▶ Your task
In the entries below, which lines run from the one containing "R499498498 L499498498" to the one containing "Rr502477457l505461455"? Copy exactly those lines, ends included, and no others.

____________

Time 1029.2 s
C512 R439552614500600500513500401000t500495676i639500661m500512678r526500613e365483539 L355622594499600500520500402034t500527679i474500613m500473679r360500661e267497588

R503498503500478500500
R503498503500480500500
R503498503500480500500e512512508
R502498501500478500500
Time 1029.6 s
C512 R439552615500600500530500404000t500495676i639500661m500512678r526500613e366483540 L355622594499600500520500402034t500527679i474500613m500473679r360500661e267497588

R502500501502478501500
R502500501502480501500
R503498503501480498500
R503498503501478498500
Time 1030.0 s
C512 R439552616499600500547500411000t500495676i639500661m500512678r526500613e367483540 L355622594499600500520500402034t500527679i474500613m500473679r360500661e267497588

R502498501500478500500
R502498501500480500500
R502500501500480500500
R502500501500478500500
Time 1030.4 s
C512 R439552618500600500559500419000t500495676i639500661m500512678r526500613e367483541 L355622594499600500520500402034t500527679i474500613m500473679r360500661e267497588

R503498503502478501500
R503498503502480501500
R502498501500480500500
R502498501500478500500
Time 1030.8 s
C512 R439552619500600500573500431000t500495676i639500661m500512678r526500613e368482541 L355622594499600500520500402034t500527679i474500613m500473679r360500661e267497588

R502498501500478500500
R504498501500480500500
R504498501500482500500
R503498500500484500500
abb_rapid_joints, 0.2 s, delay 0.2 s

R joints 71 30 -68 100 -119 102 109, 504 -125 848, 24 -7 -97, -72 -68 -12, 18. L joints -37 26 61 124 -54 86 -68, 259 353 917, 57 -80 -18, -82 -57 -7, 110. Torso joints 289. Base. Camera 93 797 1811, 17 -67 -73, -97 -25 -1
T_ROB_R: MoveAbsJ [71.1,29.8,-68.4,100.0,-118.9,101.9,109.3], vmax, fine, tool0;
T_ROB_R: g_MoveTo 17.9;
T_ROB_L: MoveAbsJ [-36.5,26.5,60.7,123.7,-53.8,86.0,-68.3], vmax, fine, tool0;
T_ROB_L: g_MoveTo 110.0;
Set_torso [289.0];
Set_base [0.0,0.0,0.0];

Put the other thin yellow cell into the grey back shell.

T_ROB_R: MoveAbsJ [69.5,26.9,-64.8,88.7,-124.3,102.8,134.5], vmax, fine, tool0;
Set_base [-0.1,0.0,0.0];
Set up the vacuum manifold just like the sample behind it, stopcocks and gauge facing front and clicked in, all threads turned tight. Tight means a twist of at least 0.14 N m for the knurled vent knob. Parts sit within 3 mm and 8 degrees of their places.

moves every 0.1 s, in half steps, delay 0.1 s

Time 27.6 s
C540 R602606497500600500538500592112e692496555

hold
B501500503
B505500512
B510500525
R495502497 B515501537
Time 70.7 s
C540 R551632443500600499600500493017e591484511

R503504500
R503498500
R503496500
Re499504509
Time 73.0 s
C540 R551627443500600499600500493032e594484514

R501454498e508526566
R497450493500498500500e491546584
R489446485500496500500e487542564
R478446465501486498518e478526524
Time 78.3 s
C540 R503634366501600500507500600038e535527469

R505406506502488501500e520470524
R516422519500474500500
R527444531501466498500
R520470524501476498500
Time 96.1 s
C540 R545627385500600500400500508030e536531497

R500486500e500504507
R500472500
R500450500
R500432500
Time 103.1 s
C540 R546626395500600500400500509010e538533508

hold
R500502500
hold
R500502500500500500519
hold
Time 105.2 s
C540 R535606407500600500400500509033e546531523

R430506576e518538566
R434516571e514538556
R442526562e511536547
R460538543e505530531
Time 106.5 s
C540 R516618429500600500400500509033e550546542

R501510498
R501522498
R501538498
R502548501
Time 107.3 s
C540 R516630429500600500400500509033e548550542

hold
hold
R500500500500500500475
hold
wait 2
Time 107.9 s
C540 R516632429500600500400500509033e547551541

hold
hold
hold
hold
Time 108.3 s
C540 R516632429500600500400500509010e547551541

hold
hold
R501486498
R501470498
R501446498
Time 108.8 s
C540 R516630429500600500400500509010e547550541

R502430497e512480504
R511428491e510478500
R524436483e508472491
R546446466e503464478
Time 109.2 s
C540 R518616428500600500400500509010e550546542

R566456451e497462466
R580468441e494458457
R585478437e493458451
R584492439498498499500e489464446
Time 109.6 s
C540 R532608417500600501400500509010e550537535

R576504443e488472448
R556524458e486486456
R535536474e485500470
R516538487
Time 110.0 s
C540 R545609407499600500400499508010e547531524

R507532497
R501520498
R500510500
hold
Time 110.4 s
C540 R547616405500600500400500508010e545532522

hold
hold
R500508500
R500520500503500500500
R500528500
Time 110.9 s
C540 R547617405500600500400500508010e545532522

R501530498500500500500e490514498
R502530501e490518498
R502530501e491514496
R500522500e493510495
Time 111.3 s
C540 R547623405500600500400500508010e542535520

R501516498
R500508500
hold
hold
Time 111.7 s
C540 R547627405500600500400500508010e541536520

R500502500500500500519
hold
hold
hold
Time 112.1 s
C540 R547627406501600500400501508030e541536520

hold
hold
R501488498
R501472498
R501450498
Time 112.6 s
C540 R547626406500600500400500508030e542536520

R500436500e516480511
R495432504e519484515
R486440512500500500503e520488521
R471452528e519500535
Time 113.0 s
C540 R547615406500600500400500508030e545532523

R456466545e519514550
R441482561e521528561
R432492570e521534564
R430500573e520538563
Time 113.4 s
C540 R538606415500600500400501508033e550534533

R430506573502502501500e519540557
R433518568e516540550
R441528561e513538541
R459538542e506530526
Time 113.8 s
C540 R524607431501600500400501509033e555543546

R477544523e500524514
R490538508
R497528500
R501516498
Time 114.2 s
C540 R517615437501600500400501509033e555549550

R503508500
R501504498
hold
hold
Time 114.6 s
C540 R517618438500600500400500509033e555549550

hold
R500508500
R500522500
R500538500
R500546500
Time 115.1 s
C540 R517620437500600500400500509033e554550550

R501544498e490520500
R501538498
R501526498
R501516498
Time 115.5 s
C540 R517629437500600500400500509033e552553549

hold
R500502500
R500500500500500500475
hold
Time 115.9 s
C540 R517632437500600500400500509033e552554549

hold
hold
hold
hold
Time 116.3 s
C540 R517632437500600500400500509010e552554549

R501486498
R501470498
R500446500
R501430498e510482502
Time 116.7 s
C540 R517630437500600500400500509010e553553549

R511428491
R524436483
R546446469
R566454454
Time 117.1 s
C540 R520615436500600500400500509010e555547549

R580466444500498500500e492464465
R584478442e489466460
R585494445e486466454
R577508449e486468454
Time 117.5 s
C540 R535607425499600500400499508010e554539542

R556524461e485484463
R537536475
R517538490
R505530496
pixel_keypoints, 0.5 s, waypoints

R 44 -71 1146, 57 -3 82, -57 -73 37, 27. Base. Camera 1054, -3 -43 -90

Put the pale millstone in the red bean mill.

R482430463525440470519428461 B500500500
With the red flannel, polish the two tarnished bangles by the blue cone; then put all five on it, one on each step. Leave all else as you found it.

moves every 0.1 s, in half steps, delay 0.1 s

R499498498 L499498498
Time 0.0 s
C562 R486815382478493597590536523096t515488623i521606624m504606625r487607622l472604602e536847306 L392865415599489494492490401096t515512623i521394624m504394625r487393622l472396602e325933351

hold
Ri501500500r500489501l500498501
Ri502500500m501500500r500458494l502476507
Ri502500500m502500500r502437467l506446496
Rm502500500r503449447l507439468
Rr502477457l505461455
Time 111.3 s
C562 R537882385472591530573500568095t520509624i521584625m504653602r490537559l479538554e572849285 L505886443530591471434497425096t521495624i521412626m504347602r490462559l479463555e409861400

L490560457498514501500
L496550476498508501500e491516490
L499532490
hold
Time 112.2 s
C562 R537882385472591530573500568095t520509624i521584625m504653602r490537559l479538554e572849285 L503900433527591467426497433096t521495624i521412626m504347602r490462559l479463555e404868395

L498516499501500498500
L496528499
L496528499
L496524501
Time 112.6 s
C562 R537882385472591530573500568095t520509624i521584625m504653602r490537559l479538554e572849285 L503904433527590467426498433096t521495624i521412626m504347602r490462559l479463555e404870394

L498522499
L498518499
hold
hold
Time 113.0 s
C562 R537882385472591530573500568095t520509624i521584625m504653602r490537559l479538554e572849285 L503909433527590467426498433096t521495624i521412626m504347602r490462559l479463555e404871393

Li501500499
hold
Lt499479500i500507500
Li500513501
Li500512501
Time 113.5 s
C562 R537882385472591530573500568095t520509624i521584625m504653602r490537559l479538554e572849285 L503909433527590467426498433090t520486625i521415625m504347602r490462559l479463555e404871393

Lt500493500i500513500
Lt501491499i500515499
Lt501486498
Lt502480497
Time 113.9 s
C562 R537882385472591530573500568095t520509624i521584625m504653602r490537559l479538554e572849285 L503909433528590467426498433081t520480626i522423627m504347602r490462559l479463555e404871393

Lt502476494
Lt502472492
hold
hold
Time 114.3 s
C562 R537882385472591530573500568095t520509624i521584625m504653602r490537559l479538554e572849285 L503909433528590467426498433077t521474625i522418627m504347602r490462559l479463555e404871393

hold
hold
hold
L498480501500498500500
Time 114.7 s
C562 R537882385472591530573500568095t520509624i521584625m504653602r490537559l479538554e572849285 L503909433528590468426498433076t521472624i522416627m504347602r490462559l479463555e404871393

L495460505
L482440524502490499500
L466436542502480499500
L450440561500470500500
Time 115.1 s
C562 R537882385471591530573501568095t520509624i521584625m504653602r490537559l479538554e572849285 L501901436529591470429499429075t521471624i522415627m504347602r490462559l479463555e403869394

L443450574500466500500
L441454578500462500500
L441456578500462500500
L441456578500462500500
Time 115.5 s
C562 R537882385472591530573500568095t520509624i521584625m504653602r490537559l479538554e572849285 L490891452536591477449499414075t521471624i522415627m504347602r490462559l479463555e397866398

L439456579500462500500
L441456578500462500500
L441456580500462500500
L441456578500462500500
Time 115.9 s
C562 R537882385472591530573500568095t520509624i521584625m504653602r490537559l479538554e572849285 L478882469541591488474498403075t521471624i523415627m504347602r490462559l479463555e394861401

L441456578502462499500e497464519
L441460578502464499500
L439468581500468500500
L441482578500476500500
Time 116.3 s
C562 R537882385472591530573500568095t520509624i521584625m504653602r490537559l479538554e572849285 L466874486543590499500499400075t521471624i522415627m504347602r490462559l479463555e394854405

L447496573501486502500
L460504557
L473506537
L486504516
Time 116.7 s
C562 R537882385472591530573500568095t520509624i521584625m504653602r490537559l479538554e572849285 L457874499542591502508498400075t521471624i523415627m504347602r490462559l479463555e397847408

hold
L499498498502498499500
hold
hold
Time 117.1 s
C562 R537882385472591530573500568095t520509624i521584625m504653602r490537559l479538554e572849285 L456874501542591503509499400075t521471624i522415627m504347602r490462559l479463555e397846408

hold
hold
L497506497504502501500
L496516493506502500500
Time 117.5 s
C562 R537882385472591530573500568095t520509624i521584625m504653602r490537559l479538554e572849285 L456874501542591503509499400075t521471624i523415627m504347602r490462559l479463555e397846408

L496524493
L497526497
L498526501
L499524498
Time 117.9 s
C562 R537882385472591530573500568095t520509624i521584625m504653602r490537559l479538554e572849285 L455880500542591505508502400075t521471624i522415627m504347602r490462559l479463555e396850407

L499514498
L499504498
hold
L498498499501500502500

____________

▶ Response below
R499498498 L499498498
Time 0.0 s
C562 R486815382478493597590536523096t515488623i521606624m504606625r487607622l472604602e536847306 L392865415599489494492490401096t515512623i521394624m504394625r487393622l472396602e325933351

hold
Ri501500500r500489501l500498501
Ri502500500m501500500r500458494l502476507
Ri502500500m502500500r502437467l506446496
Rm502500500r503449447l507439468
Rr502477457l505461455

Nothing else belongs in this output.